Luka Cindrić to jeden z sześciu piłkarzy ręcznych pozyskanych przed nowym sezonem przez PGE VIVE Kielce. – Wygrałem już z Vardarem Skopje Ligę Mistrzów, teraz chcę to powtórzyć w barwach kieleckiej drużyny – powiedział Chorwat.
Szczypiorniści PGE VIVE Kielce w poniedziałek rozpoczęli przygotowania do sezonu. Wśród nowych zawodników jest m.in. środkowy rozgrywający reprezentacji Chorwacji. Były już piłkarz ręczny Vardaru Skopje, który od czterech dni przebywa w Kielcach, jest zauroczony stolicą regionu świętokrzyskiego.

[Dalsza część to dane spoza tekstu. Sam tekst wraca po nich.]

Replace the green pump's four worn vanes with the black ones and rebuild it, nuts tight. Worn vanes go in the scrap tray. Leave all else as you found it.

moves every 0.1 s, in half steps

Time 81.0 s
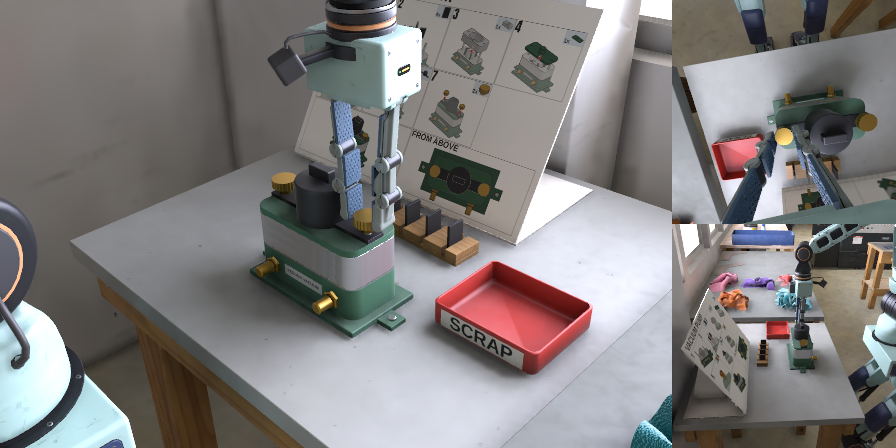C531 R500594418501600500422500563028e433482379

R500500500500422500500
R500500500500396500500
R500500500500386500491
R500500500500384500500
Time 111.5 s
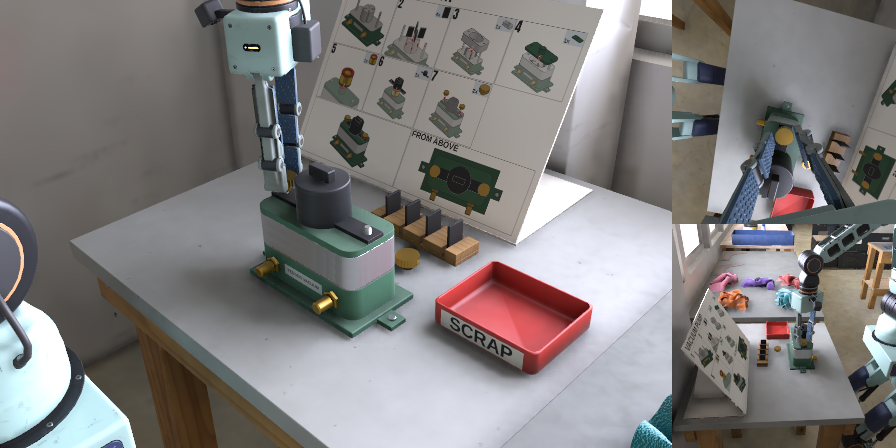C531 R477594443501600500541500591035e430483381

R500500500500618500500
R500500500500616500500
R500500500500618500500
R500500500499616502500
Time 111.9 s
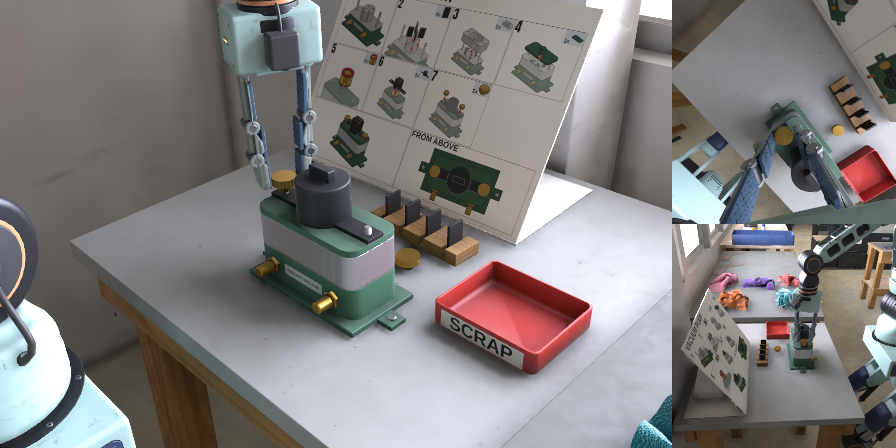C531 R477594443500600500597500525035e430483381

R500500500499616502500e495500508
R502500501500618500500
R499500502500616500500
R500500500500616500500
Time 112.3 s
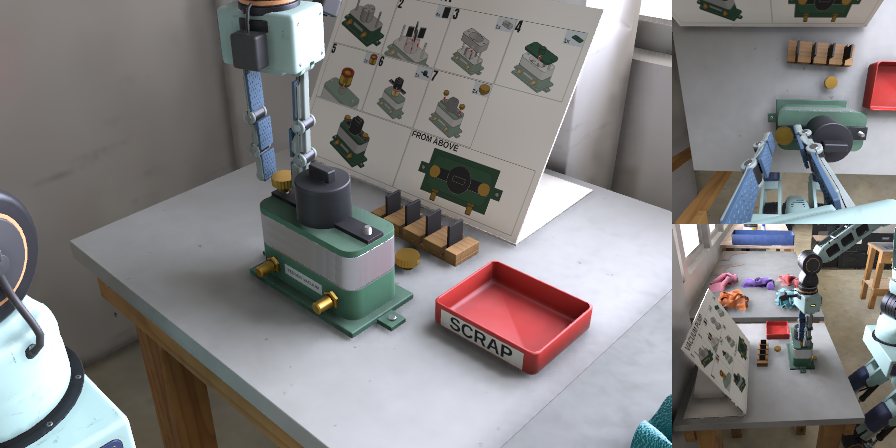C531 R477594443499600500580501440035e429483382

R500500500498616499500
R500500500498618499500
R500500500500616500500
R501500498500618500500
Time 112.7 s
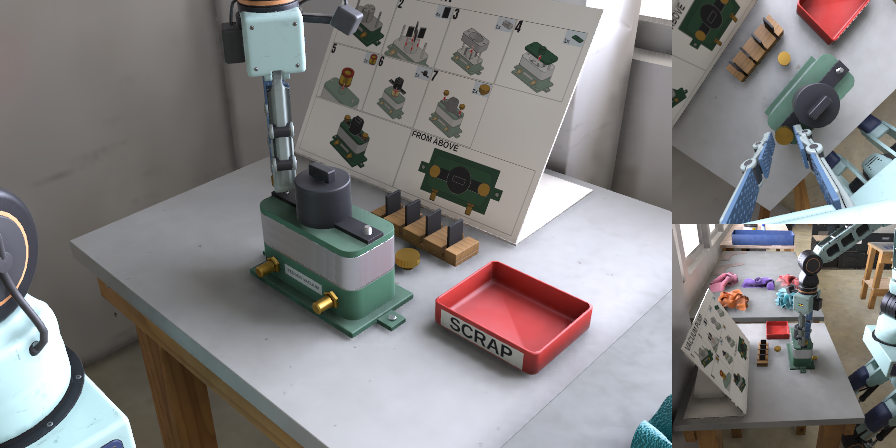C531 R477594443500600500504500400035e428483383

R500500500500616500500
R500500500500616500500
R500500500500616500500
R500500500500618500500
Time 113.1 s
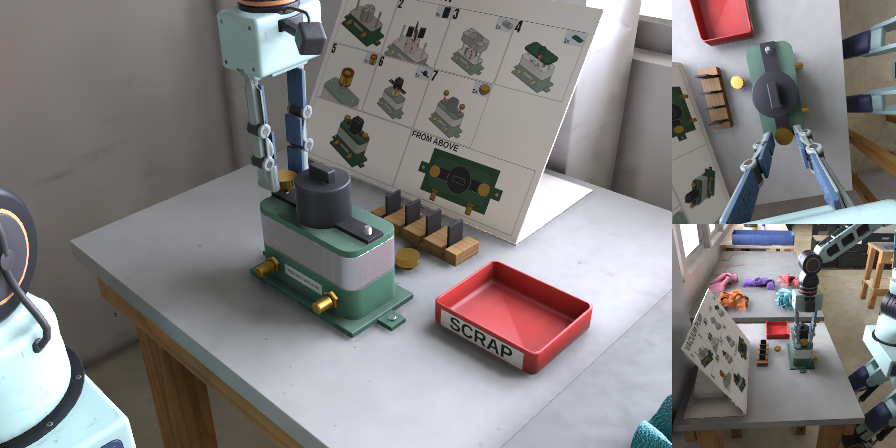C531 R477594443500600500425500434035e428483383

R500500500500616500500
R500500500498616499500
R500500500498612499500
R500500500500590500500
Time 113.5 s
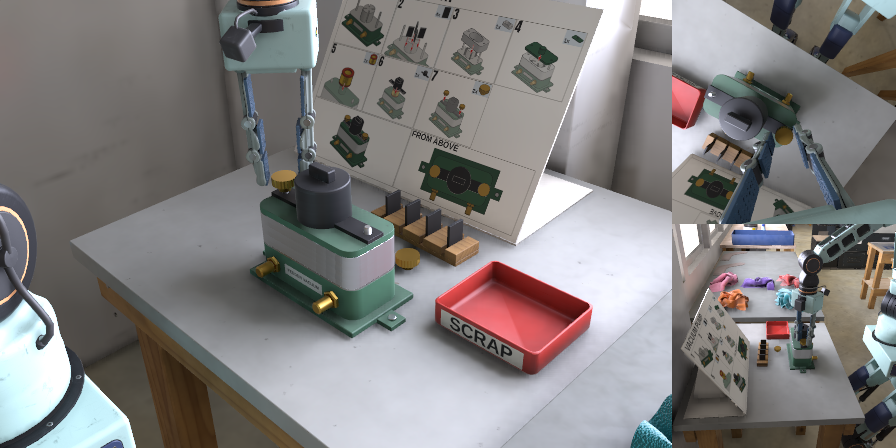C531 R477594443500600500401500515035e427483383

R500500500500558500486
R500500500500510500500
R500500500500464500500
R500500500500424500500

– Bardzo lubię takie małe miasta. Pogoda niemal identyczna jak u nas w Chorwacji. Zdążyłem już zwiedzić kilka miejsc i jestem pewny, że będę się tutaj czuł bardzo dobrze. Z językiem mam jeszcze trochę problemów. Znam już kilka polskich słów i myślę, że z czasem będę mógł już swobodniej wypowiadać się w waszym języku – zapewnił Cindrić, który nie powinien mieć większych kłopotów z aklimatyzacją w kieleckim zespole. W VIVE grają już bowiem jego rodacy Filip Ivić i Marko Mamić oraz Słoweniec Blaż Janc. Teraz do drużyny dołączył też serbski bramkarz Vladimir Cupara.
– Dobrze, że w zespole jest kilku zawodników z Bałkanów, zawsze mogę liczyć na ich pomoc. W takiej sytuacji zdecydowanie łatwiej jest zaaklimatyzować się w nowym miejscu. Myślę, że nie będę miał z tym większych problemów – zaznaczył chorwacki szczypiornista, który jest jedynym środkowym rozgrywającym, jakiego ma w tej chwili do dyspozycji trener Tałant Dujszebajew.
Słoweniec Dean Bombac wrócił do MOL Pick Szeged, a Mariusz Jurkiewicz podczas wakacyjnego odpoczynku doznał urazu dłoni i treningi z drużyną zacznie najwcześniej za dwa tygodnie.
– Oczywiście szkoda, że Mariusz nabawił się tej kontuzji, ale życzę mu, aby jak najszybciej dołączył do nas. Musi wyleczyć uraz do końca, bo zdrowie jest najważniejsze. Nawet jeśli jego absencja będzie się przedłużać, to nie widzę większego problemu. Solidnie przepracuję okres przygotowawczy i będę mógł grać nawet całe spotkania – podkreślił Cindrić, który zastąpi w VIVE Urosa Zormana.
Słoweniec w ostatnich latach odpowiadał za rozgrywanie akcji, a teraz będzie asystentem Dujszebajewa.
– Uros czterokrotnie wygrał Ligę Mistrzów, mnie udało się to do tej pory tylko raz. Przyszedłem do Kielc, aby osiągnąć to po raz drugi – zapowiedział Cindrić.
– Uros Zorman jest już legendą tego klubu. Jestem pewny, że podobnie będzie z Luką. To świetny zawodnik o ogromnych możliwościach i poprowadzi naszą drużynę do wielu sukcesów – dodał przysłuchujący się rozmowie rodak Cindrica bramkarz Filip Ivic.
Podczas pierwszych zajęć, oprócz Jurkiewicza, zabrakło też białoruskiego lewego rozgrywającego Władysława Kulesza pozyskanego ze SKA Mińsk, który ma problemy z wizą, ale do drużyny powinien dołączyć za kilka dni.
W okresie przygotowawczym kielczanie rozegrają kilka spotkań sparingowych. 17 sierpnia rozpoczną udział w turnieju Szczypiorno Cup w Kaliszu, gdzie ich pierwszym rywalem będzie MMTS Kwidzyn. Pięć dni później wylecą do Niemiec, gdzie jeszcze tego samego dnia rozegrają towarzyski mecz z przedstawicielem Bundesligi HC Erlangen. W dniach 24-26 sierpnia uczestniczyć będą w międzynarodowym turnieju w Zaporożu na Ukrainie, obok MOL Pick Szeged, SKA Mińsk i miejscowego Motoru.
Rozgrywki ekstraklasy świętokrzyska drużyna zainauguruje na przełomie sierpnia i września wyjazdowym pojedynkiem z Gwardią Opole. Dwa tygodnie później w pierwszym meczu Ligi Mistrzów zmierzy się na Węgrzech z Telekomem Veszprem.